Disse-lhe que era o livro de um escritor estrangeiro sobre a defesa de Madrid quando chegaram ali os mouros.
Ela sorriu. A minha resposta abateu o muro da desconfiança. Sentou-se a meu lado e falou durante muito tempo, enquanto eu a ouvia, calado.
Contou que trabalhava no Hospital Clínico, arrasado dias depois, tal como a Casa de Velasquez, quando a vanguarda dos franquistas atacou no início de Novembro de 36. O ímpeto da ofensiva foi tao forte que os milicianos e os anarquistas da improvisada linha defensiva recuaram em desordem. O Governo de Largo Caballero saíra da capital para Valencia. Os civis do bairro pensaram que a guerra acabaria logo. Os aviões italianos e alemães bombardeavam todos dias Madrid. Uma companhia de mouros penetrou até à Plaza de Espanha. Mas de repente tudo mudou.
Fendendo o ar pesado da tarde com a mão que apontava para lugares que nomeava, onde a batalha fora mais intensa, a velha senhora, testemunha da batalha, pronunciou palavras que não esqueci:
«No dia 18, chegaram os homens da XI Brigada Internacional. Avançaram ao encontro do inimigo e obrigaram os mouros a recuar. Alguns, os poucos que sabiam espanhol, cantavam um hino que começava assim:
País lejano nos ha visto nacer
De odio llena el alma hemos traído
Mas la pátria no la hemos aun perdido
Nuestra pátria está hoy en Madrid
E então, voltamos a acreditar. O povo de Madrid principiou a gritar nas ruas o No Pasarán. E os franquistas não passaram!
No dia 23 de Novembro, os combates acabaram.

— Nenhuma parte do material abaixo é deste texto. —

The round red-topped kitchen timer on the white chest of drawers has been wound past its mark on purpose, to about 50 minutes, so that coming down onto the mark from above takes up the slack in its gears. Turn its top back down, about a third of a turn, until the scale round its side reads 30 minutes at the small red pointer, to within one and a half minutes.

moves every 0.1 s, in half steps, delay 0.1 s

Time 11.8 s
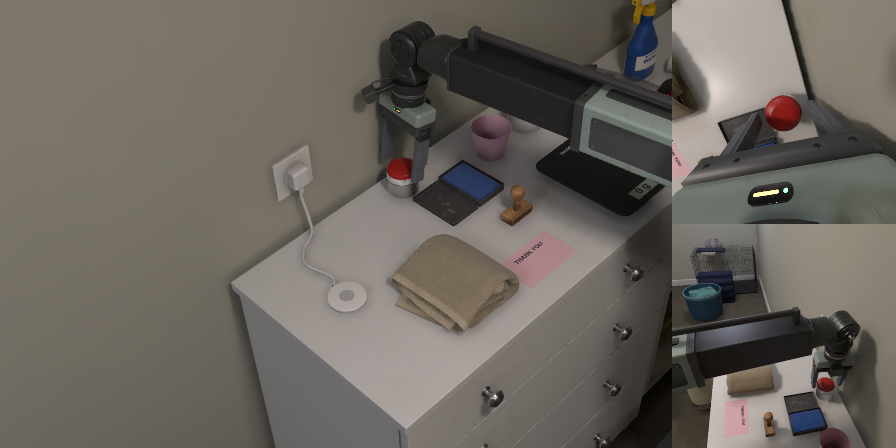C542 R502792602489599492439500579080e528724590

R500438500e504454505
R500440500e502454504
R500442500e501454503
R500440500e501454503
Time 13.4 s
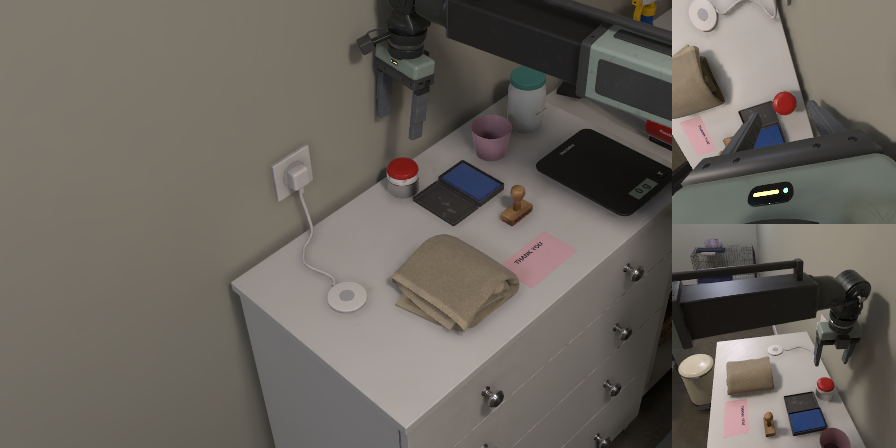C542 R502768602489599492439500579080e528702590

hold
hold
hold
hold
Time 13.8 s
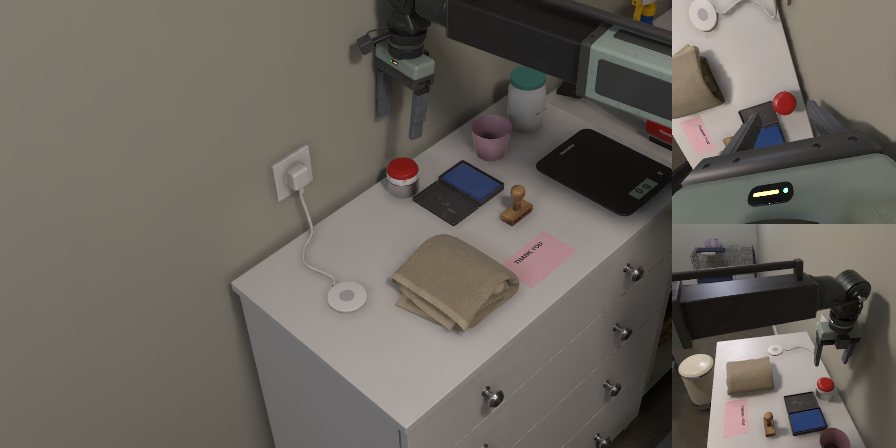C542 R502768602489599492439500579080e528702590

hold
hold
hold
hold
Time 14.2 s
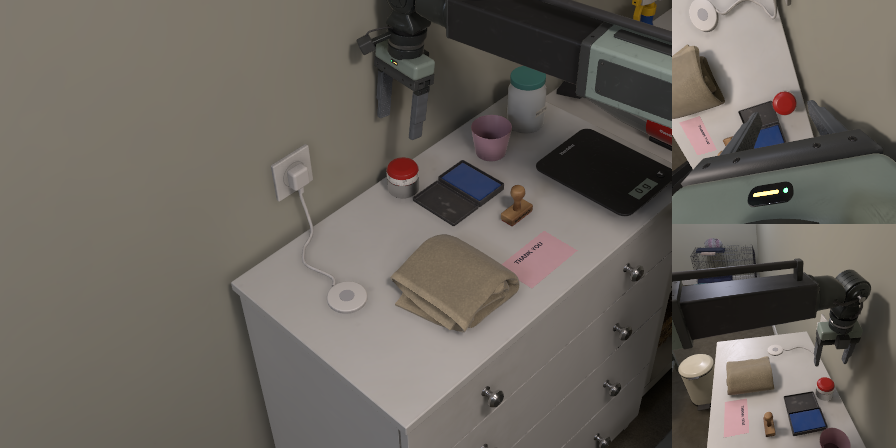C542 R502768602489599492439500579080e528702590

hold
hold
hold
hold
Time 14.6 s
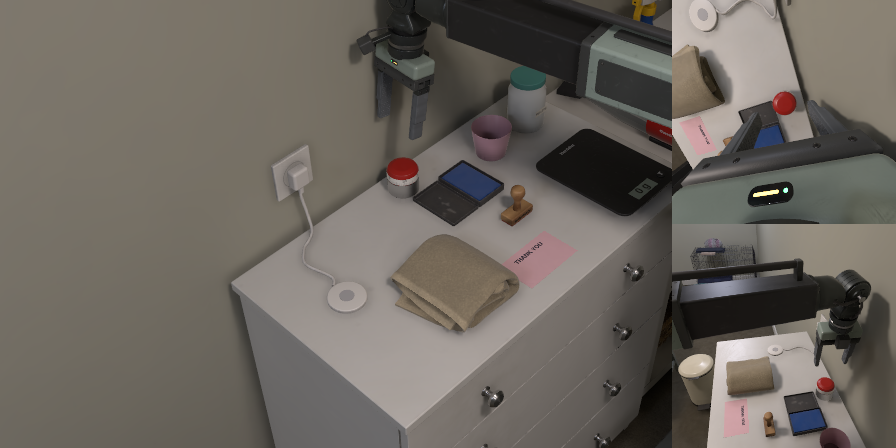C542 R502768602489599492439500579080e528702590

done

Os nacionalistas enterraram-se em trincheiras na Cidade Universitária e ali ficaram até ao fim da guerra».
A mulher, assim como aparecera, inesperadamente, desapareceu. Despediu-se com um seco «Adios, señor» e afastou-se.
Teria participado de alguma maneira ao lado dos defensores de Madrid? A atmosfera em Espanha, naquela época, desaconselhava perguntas a uma desconhecida.

A «NÃO INTERVENÇÃO»

Ao rever a atual Cidade Universitária, vivia no meu corpo envelhecido um homem muito diferente do jovem que por ali passara na plenitude da ditadura de Franco, empurrado pelo desejoso de compreender o que se passara nas margens do Mazanares em dias decisivos de uma guerra que o perturbava desde a adolescência.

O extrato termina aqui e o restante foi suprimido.